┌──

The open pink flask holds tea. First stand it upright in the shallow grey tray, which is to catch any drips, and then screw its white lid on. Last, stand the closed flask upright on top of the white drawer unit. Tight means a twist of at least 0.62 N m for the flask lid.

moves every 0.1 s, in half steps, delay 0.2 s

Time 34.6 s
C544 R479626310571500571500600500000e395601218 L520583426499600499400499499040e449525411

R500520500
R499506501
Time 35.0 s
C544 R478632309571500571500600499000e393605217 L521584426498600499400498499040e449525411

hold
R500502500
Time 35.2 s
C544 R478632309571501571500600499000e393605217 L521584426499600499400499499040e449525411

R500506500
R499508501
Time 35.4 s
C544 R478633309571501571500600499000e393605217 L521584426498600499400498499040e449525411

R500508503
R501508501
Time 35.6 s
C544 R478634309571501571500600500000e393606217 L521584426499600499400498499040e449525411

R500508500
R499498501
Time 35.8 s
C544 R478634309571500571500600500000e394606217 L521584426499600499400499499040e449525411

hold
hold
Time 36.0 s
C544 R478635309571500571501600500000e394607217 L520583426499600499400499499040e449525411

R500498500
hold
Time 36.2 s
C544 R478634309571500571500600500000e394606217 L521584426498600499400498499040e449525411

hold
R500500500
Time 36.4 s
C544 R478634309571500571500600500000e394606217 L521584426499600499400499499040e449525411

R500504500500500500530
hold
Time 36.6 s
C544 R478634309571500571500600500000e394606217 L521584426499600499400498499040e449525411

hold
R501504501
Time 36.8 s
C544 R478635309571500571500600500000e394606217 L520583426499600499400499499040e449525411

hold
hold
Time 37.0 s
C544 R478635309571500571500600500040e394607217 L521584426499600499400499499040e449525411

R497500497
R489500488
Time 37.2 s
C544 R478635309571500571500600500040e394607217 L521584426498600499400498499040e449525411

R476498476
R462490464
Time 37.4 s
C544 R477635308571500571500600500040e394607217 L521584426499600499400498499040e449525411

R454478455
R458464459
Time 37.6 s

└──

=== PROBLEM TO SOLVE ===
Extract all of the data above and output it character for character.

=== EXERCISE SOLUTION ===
The open pink flask holds tea. First stand it upright in the shallow grey tray, which is to catch any drips, and then screw its white lid on. Last, stand the closed flask upright on top of the white drawer unit. Tight means a twist of at least 0.62 N m for the flask lid.

moves every 0.1 s, in half steps, delay 0.2 s

Time 34.6 s
C544 R479626310571500571500600500000e395601218 L520583426499600499400499499040e449525411

R500520500
R499506501
Time 35.0 s
C544 R478632309571500571500600499000e393605217 L521584426498600499400498499040e449525411

hold
R500502500
Time 35.2 s
C544 R478632309571501571500600499000e393605217 L521584426499600499400499499040e449525411

R500506500
R499508501
Time 35.4 s
C544 R478633309571501571500600499000e393605217 L521584426498600499400498499040e449525411

R500508503
R501508501
Time 35.6 s
C544 R478634309571501571500600500000e393606217 L521584426499600499400498499040e449525411

R500508500
R499498501
Time 35.8 s
C544 R478634309571500571500600500000e394606217 L521584426499600499400499499040e449525411

hold
hold
Time 36.0 s
C544 R478635309571500571501600500000e394607217 L520583426499600499400499499040e449525411

R500498500
hold
Time 36.2 s
C544 R478634309571500571500600500000e394606217 L521584426498600499400498499040e449525411

hold
R500500500
Time 36.4 s
C544 R478634309571500571500600500000e394606217 L521584426499600499400499499040e449525411

R500504500500500500530
hold
Time 36.6 s
C544 R478634309571500571500600500000e394606217 L521584426499600499400498499040e449525411

hold
R501504501
Time 36.8 s
C544 R478635309571500571500600500000e394606217 L520583426499600499400499499040e449525411

hold
hold
Time 37.0 s
C544 R478635309571500571500600500040e394607217 L521584426499600499400499499040e449525411

R497500497
R489500488
Time 37.2 s
C544 R478635309571500571500600500040e394607217 L521584426498600499400498499040e449525411

R476498476
R462490464
Time 37.4 s
C544 R477635308571500571500600500040e394607217 L521584426499600499400498499040e449525411

R454478455
R458464459
Time 37.6 s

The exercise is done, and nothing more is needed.